I was sick last week.
Let me clarify for those who are not intensely aware of the goings-on of my lymphatic system. I am rarely ever sick. The last time I was sick I was in seventh grade. Apparently, I'd been having it too easy and it was time to knock some sense into me. It seemed that all of the germs I had so cunningly avoided for those years gathered together and were following me, lurking, waiting to strike at the opportune moment.
"Alright, men," I imagined the germ leader whispering to his expectantly waiting troops, "she has her first quiz this week, let's get her!"
It started out simply enough with a little cold Sunday - nothing I couldn't handle. But by the time I reached around for the Vitamin C drops, this innocent little cold had morphed into what could only be the king of all Rhinoviruses. It stripped me of all my defenses and attacked my out-of-practice immune system, lazy and spoiled from years of leisure. There was no competition.
I tried all the initial precautions: I went to bed early and drank orange juice. But when I woke up on Monday, it seemed to have gotten worse, just in time for class from 10 a.m. to 5 p.m. The germ leader was cackling to himself, I could feel it.
I armed myself with piles of Kleenex and headed to my first class, determined to be cool and calm in the face of the calamity. I pictured myself settling down gracefully into each class, occasionally, coyly pulling out a tissue. I hoped I looked like sick people do in magazines, all cozy in their sweaters, with just enough "come hither and take care of me" coloring. No such luck.
My nose was running so badly by the start of my first class that I could do nothing but hold a wad of tissues to it as I took notes. If I was called on, I had to tilt my head back so I didn't drown. I had the dreaded case of "snorking" through each discussion. It was getting to the point that the professor was looking around in confusion, searching for the incessant noise. Meanwhile, nearby students glared at me for ruining the class that they didn't care about until five minutes ago, when it was so rudely interrupted by my noisemaking. No one sat near me all day. Not that I blamed them, of course, but it still hurt my feelings. I had a perfect ring of empty desks around me in each class, and even larger bands in some. It was as if I was contagious with leprosy instead of the common cold. At one point, a girl was walking down the aisle to sit by me. I looked up with what I hoped was a friendly and inviting look, grinning foolishly. She took one glance at the Kleenex attached to my face and my crazed grin and quickly backed away.

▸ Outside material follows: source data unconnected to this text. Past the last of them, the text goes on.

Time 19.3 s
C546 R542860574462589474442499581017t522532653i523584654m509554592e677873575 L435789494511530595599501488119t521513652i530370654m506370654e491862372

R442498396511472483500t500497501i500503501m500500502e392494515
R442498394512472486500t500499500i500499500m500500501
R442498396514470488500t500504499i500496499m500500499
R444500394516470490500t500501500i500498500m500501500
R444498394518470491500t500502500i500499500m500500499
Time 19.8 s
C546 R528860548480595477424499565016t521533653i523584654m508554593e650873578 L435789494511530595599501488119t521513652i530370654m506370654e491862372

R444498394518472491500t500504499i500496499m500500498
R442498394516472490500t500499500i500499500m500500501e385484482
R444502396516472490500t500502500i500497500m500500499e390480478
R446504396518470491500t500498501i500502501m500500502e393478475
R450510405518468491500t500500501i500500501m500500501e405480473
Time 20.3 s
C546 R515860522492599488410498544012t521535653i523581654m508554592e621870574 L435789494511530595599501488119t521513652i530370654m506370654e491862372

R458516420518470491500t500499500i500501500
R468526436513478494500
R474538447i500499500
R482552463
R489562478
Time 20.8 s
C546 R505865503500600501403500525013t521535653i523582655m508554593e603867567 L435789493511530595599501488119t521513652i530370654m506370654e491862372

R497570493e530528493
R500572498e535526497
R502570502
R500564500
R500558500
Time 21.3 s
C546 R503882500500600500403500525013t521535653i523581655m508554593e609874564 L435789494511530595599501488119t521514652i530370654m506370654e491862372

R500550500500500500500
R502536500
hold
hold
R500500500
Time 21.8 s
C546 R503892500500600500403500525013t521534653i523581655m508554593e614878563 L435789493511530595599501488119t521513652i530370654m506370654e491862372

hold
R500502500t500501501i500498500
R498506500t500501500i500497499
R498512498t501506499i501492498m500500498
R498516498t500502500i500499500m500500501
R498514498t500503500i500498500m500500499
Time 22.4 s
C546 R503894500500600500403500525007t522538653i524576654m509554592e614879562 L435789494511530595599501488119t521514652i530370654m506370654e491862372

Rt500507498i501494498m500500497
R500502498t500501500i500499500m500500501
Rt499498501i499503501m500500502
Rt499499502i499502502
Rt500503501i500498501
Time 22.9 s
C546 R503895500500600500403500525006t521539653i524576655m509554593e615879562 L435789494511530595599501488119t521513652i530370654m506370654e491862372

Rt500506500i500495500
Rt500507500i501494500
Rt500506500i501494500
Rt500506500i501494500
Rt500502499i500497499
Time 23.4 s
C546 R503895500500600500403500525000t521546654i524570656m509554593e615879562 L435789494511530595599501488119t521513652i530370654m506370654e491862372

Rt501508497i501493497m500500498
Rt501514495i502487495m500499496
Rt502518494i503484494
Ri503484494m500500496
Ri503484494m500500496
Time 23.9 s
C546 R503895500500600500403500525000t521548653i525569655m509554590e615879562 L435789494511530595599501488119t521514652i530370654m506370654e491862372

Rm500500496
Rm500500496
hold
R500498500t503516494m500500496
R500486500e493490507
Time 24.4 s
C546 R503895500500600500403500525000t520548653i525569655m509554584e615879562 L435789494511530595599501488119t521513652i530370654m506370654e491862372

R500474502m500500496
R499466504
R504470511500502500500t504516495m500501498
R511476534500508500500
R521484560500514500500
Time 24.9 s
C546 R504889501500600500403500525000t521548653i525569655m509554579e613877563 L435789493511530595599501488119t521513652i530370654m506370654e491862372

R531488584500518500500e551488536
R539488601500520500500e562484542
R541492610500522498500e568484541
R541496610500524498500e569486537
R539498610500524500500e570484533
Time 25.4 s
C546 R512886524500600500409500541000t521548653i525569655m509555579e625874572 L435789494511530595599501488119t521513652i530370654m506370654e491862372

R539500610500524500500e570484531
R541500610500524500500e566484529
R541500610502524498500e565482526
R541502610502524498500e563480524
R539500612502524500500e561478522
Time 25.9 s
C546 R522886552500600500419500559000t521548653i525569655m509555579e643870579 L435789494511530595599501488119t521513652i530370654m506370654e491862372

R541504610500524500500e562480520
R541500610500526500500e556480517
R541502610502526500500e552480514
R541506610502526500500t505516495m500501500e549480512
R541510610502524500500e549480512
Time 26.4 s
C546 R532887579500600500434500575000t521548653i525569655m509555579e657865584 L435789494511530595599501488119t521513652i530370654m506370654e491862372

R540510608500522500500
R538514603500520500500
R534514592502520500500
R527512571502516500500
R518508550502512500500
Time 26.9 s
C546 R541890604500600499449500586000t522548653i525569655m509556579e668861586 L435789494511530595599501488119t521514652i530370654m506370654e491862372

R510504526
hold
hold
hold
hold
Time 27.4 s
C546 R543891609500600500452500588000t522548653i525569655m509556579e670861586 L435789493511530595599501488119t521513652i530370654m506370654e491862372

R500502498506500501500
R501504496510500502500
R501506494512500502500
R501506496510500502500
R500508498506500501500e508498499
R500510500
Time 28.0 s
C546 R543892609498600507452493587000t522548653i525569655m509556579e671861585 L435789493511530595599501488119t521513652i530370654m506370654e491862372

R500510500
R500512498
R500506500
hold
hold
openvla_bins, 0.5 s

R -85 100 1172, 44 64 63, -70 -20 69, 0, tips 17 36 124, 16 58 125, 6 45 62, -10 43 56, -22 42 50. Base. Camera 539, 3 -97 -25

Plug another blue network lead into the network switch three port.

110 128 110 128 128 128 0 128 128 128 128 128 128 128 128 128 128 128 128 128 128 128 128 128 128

The looking cute part was a similar failure. My makeup was quickly scrubbed away by my watery eyes and my nose was as red as a lobster, rubbed raw. My attempt to look all bundled up and precious was negated by the 90 degree heat index. I panted and sweated and wiped my nose all the way from one class to the next, not able to avoid the looks of disgust I was receiving. In all honesty, it was exactly what I deserved for wearing a cardigan at the end of summer, but come on, I was probably delusional from a fever.
I settled back into my dorm room that evening, fully ready to whine all night to my roomie and whichever unfortunate hallmate happened to walk by. I believe they were warned ahead of time, though, because my roommate was absent all night and the neighbors seemed oddly quiet. The only sound in the hallway was the echoing of my nose blowing and thunderous sneezes. Clearly I had been quarantined.
Petulant and desperate, I began to whine to friends via text. I only got a few responses, but most were of the "What do you want me to do?" and, "Wait, this is just a cold, right?" variety. I even went as far as texting my mother, whimpering about my need for attention at this difficult time. All my calls went unanswered.
Disappointed in the lack of care exhibited towards my suffering and equally disappointed in my failure to pull off the elegantly ill look, I fell into a sneezy doze, only to awake feeling nearly 100 percent better. When my friends I had been so whiny to the night before saw me, they were convinced I had made up the entire thing just to have something to whine about.
Why would I ever whine about just a cold?